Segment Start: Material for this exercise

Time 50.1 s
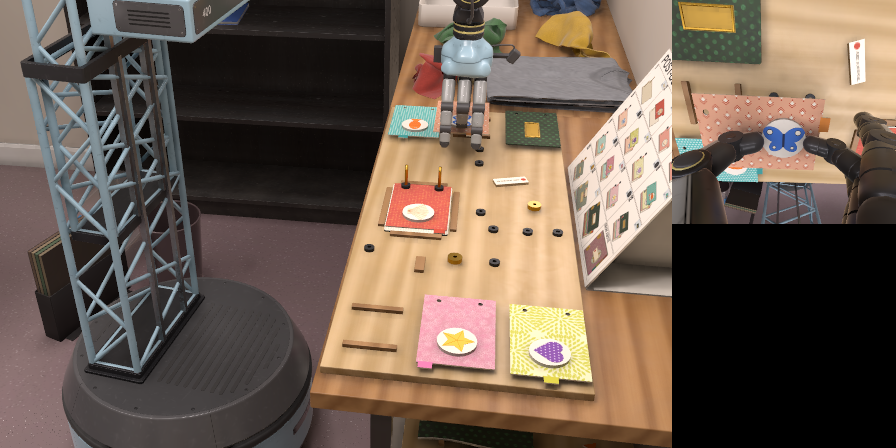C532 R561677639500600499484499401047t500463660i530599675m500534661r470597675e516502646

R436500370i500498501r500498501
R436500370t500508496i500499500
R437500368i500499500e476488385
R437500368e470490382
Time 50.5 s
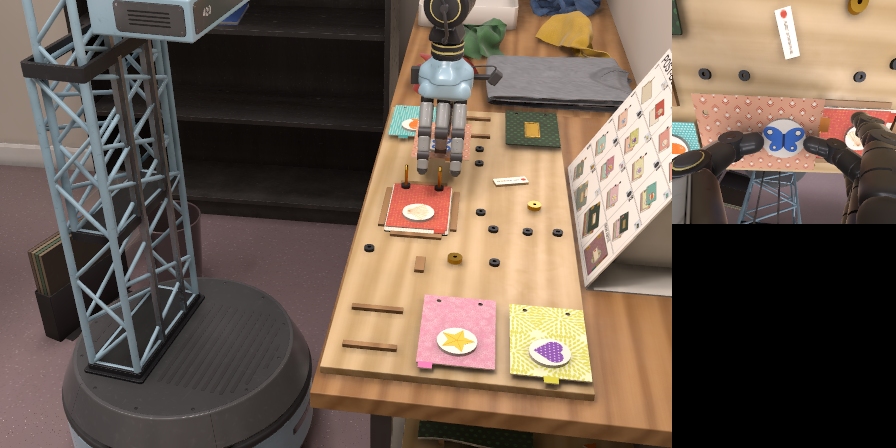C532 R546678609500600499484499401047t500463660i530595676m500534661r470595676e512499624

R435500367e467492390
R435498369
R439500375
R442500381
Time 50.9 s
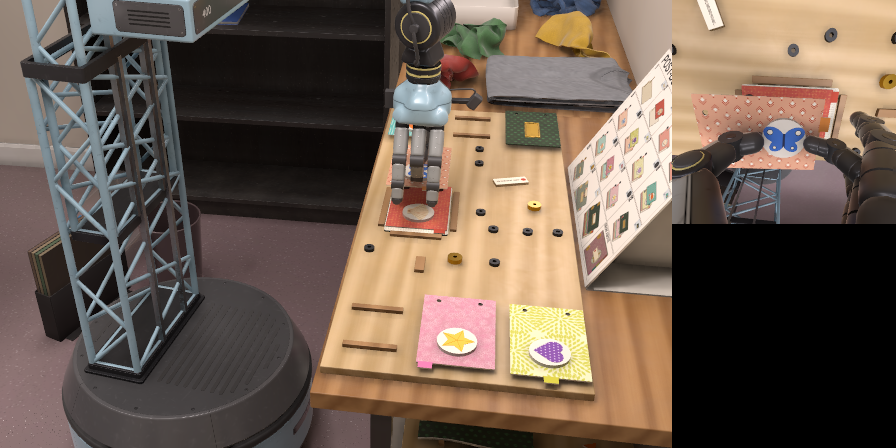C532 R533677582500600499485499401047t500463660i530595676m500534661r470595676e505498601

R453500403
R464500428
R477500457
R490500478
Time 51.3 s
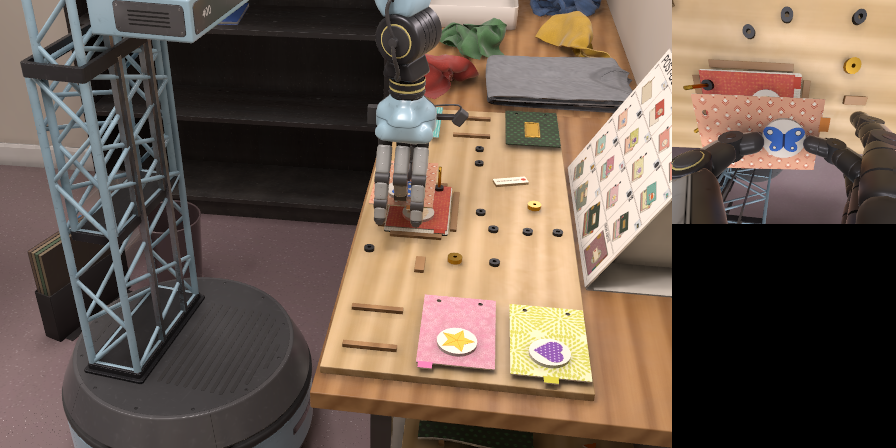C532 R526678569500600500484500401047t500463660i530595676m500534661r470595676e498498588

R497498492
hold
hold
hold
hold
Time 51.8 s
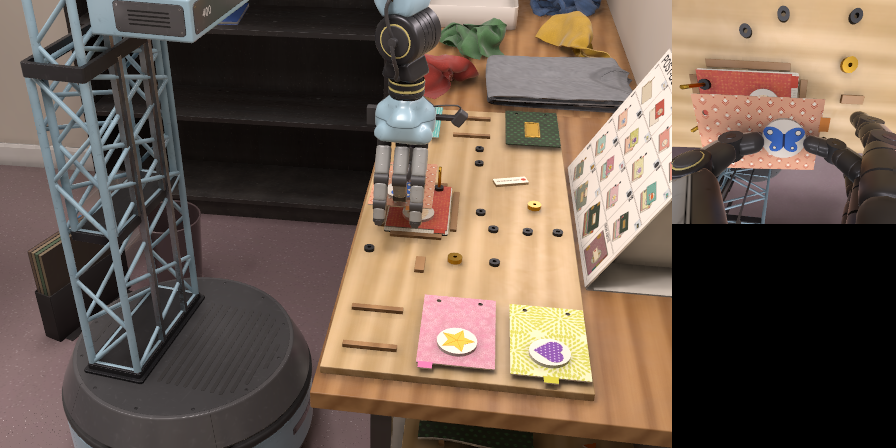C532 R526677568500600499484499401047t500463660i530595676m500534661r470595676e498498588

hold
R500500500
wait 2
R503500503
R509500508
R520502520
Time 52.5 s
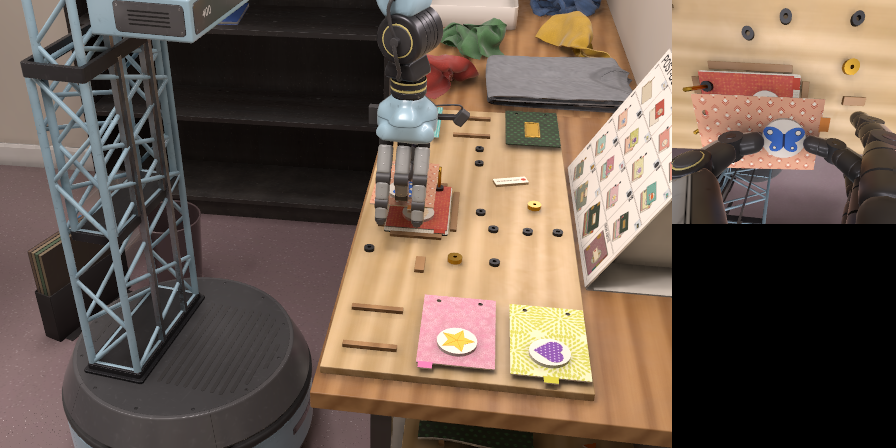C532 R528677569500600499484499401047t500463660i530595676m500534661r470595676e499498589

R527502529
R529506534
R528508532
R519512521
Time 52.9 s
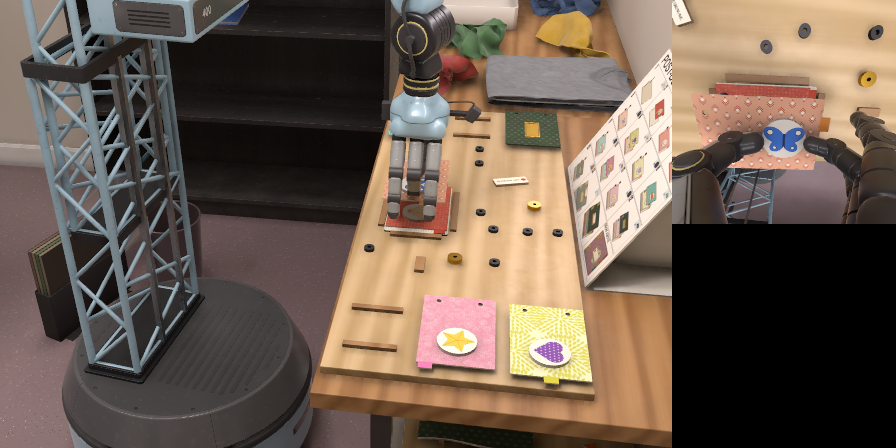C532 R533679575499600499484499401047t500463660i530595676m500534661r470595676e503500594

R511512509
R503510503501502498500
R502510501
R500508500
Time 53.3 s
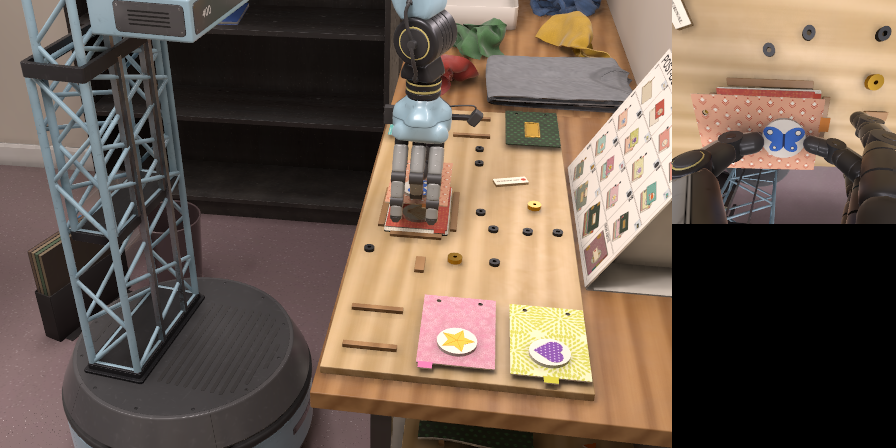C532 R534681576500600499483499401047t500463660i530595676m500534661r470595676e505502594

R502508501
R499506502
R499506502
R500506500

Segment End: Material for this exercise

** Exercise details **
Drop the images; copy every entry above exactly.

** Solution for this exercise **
Time 50.1 s
C532 R561677639500600499484499401047t500463660i530599675m500534661r470597675e516502646

R436500370i500498501r500498501
R436500370t500508496i500499500
R437500368i500499500e476488385
R437500368e470490382
Time 50.5 s
C532 R546678609500600499484499401047t500463660i530595676m500534661r470595676e512499624

R435500367e467492390
R435498369
R439500375
R442500381
Time 50.9 s
C532 R533677582500600499485499401047t500463660i530595676m500534661r470595676e505498601

R453500403
R464500428
R477500457
R490500478
Time 51.3 s
C532 R526678569500600500484500401047t500463660i530595676m500534661r470595676e498498588

R497498492
hold
hold
hold
hold
Time 51.8 s
C532 R526677568500600499484499401047t500463660i530595676m500534661r470595676e498498588

hold
R500500500
wait 2
R503500503
R509500508
R520502520
Time 52.5 s
C532 R528677569500600499484499401047t500463660i530595676m500534661r470595676e499498589

R527502529
R529506534
R528508532
R519512521
Time 52.9 s
C532 R533679575499600499484499401047t500463660i530595676m500534661r470595676e503500594

R511512509
R503510503501502498500
R502510501
R500508500
Time 53.3 s
C532 R534681576500600499483499401047t500463660i530595676m500534661r470595676e505502594

R502508501
R499506502
R499506502
R500506500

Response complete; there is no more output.